Отец Кирилл улыбнулся:
— Мартын Евграфович, так Евангелие не для следователей писалось… И не для историков. Апостолы люди некнижные были.
— Апостолы — положим. Но евангелисты — у Матфея вон сколько цитат разных…
— Но не цитаты у него главное. — Отец Кирилл отпил чай; у чая был вкус дыма и глины. — Тут ведь что у него… Зарождение человека. Вначале перечисляются предки, целое древо. Это как у здешних сартовских ходжей, которые утверждают, что потомки самого Пророка, — у любого из них свиток с родословной, возле каждого имени — печати, мне показывали. Так же и в начале Матфея. «Авраам родил Исаака, Исаак родил Иакова»… Потом все волнения до родов: тут и сомнение отца, что ребенок его, и выборы имени для сына. Роды не описаны, можно догадаться, как они в ту эпоху происходили, как сейчас женщины у сартов, — сидя на корточках, в закутке, дезинфекция одним пеплом. Потом подарки новорожденному — те самые волхвы с золотом, смирной и ладаном и, наконец, те болезни и опасности, которые… Ирод, избиение младенцев, глас в Раме, плач и рыдание.
— Выходит, самого избиения не было, а только иносказание, так? — Казадупов стал вдруг серым, или показалось.
— Ну, если жизнь человеческая, особенно детство его, — это иносказание, то да… иносказание.
— А я думаю, что избиение все же было! — вдруг сказал Казадупов. — И именно вот так, как описано. Может, даже всего остального не было, а это было! Потому что главная война в этом мире, главная битва всех народов, она — против них.
— Кого?
— Них… Детей. «Младенцев» по-вашему. — Глотнул из пиалы. — Вот они только зарождаются, а против них уже разрабатываются боевые действия. В пятидесяти из ста случаев детки не нужны. Их не хотят. «Ты уверена?» — и ледяное лицо. Лицо мужчины, узнавшего о беременности! Репина бы сюда с кистью; тоже в своем роде картина «Не ждали». Какая гамма чувств: страх, досада, вся палитра мужского малодушия. Лица женщин в таких случаях честнее, физиологичнее. Их лицо это уже просто… добавка к животу, где помимо ее воли завелась новая человеческая дрянь и будет сосать из нее соки. Вы, отец Кирилл, даже не в самой игривой фантазии не представите, какие они способы применяют, чтобы аннулировать, так сказать… Какое уж тут «Авраам родил Исаака»! Тут жертвоприношение Авраама, даже не Авраама, наш Авраам давно стушевался, в лучшем случае радужную сунет, чтоб все в медицинских условиях.
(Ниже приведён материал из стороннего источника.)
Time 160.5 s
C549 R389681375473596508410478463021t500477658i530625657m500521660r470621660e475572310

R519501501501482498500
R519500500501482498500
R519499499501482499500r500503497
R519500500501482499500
Тут Сарра — так, кажется, мамашу звали? — она и жертва, и жертвоприноситель… Кто из баб понервнее, те просто травятся: карболовой кислотой, нашатырем, уксусной, кокаином. «Причина самоубийства на любовной подкладке», как пишут в наших отчетах. Ну а те, которые хотят пожить, на солнышке еще погреться… Каких только боевых действий против детей, которые еще внутри, не предпринимают! Ну, самое любимое народом средство — это… — Казадупов вдруг рассмеялся. — Да вы не смотрите так, отец Кирилл. Настроение у меня сегодня веселое. Ладно, не буду перечислять. Да и вам на исповеди кое-что шепнут, ну, без художественных подробностей, конечно. Но у вас же в одно ухо влетает, в другое… «Иди, дочь моя, впредь не греши». И она идет. Ох, как она идет!
— Многие все же рожают, — заметил отец Кирилл.
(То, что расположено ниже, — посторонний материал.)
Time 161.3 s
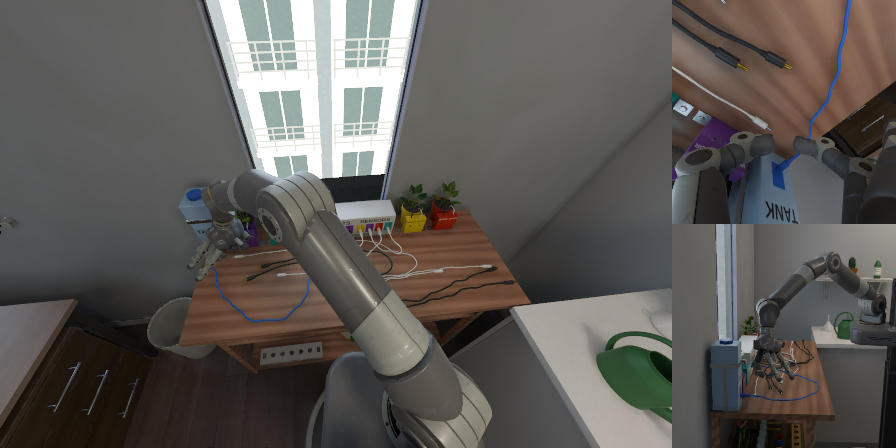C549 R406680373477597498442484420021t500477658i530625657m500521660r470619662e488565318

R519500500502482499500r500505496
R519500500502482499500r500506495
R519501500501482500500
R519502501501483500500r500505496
— Рожают. Ну, не сработал там какой-нибудь кипяток с горчицей, а может, и побоялись, махнули: «Рожу, а там…» И — рожают, как вы, батюшка, остроумно заметили. А дальше — дальше чистая статистика, вот… — Извлек блокнот, пролистал. — «Подкинутие младенцев», до десяти случаев каждый месяц в городе… Вот, к примеру: «В гор. Ташкенте 31 июля по Соболевской улице к дому номер шестнадцать подкинут младенец женского пола, при котором оказалась записка „О примите добрые люди девочку“. Младенец отправлен в детский Кауфмановский приют. Дознание производится». Проводится и ничего не дает… Или вот — они все с записками: «Брошен, не крещен, рожден от бедной женщины». Хорошо, а? Поэма в одной строке. Или: «Этот ребенок крещен, поляк, зовут его Владислав, 7 месяцев, больше не в состоянии его воспитывать». И его в Кауфмановский приют; бывали, там? А я бывал, поучительное место. Так-то вот. Это уже, батюшка, не жертвоприношение Авраама, а нахождение Моисея, которого мать в корзине из тростника на реке оставила, а дочь фараона нашла; интересно, кстати, где папаша Моисея в это время был и что поделывал, не помните?